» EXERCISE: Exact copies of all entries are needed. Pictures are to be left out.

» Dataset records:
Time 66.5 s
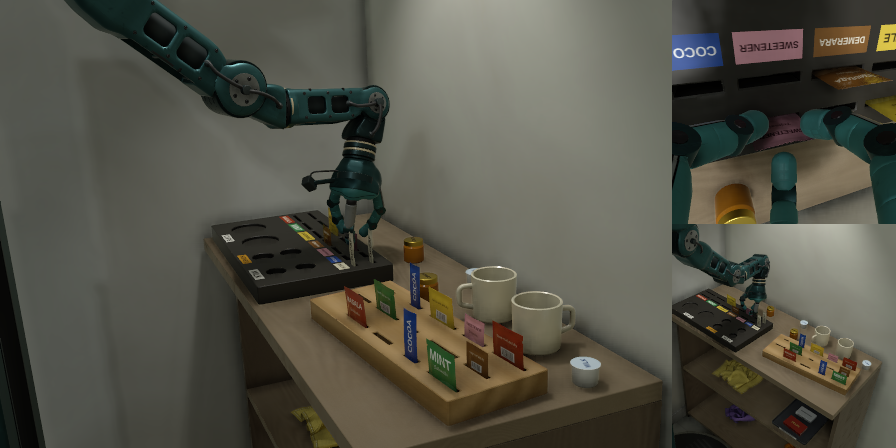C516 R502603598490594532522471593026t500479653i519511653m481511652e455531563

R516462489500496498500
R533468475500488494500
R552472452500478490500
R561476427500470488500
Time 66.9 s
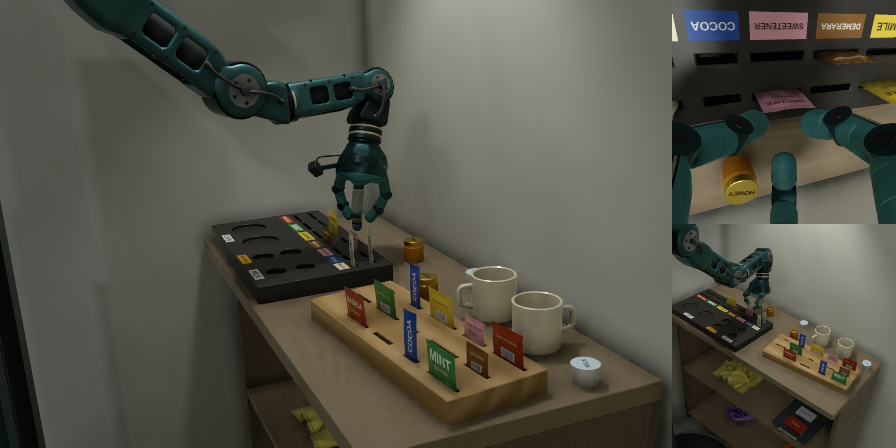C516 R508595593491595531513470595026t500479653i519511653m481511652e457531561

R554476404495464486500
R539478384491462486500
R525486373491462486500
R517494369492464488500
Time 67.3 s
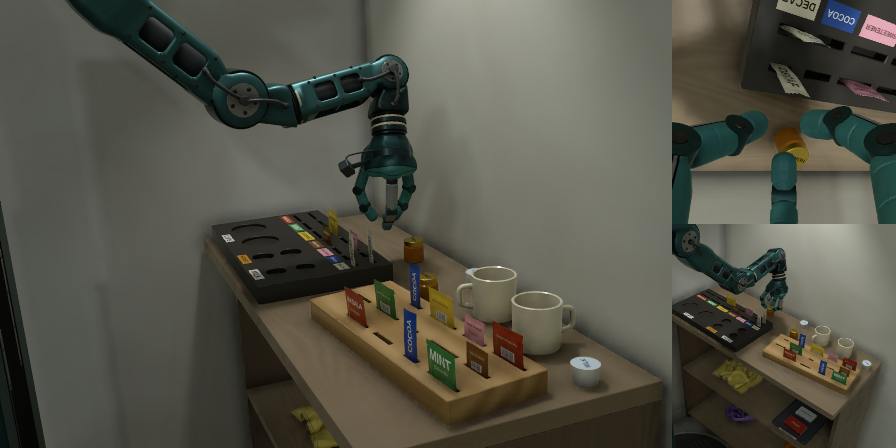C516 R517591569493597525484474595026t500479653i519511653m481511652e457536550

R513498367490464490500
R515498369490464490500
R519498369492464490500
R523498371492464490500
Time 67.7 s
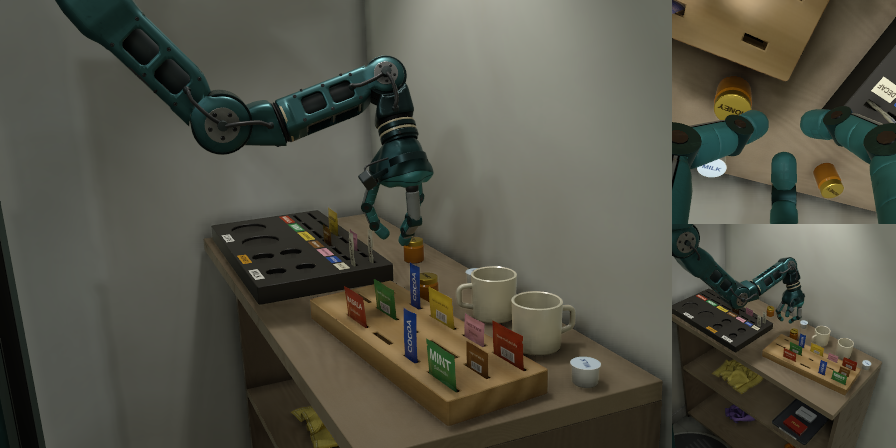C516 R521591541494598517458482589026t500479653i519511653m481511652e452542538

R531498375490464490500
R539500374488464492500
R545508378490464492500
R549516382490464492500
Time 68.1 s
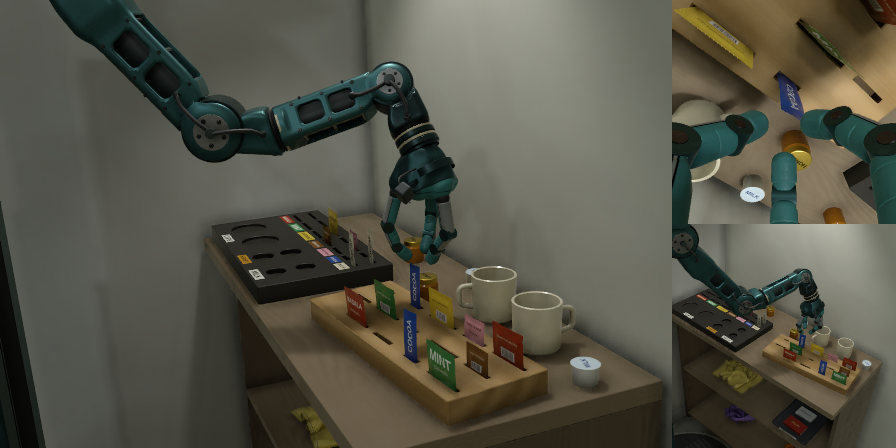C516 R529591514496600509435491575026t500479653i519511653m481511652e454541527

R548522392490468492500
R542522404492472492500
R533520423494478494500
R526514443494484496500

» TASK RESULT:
Time 66.5 s
C516 R502603598490594532522471593026t500479653i519511653m481511652e455531563

R516462489500496498500
R533468475500488494500
R552472452500478490500
R561476427500470488500
Time 66.9 s
C516 R508595593491595531513470595026t500479653i519511653m481511652e457531561

R554476404495464486500
R539478384491462486500
R525486373491462486500
R517494369492464488500
Time 67.3 s
C516 R517591569493597525484474595026t500479653i519511653m481511652e457536550

R513498367490464490500
R515498369490464490500
R519498369492464490500
R523498371492464490500
Time 67.7 s
C516 R521591541494598517458482589026t500479653i519511653m481511652e452542538

R531498375490464490500
R539500374488464492500
R545508378490464492500
R549516382490464492500
Time 68.1 s
C516 R529591514496600509435491575026t500479653i519511653m481511652e454541527

R548522392490468492500
R542522404492472492500
R533520423494478494500
R526514443494484496500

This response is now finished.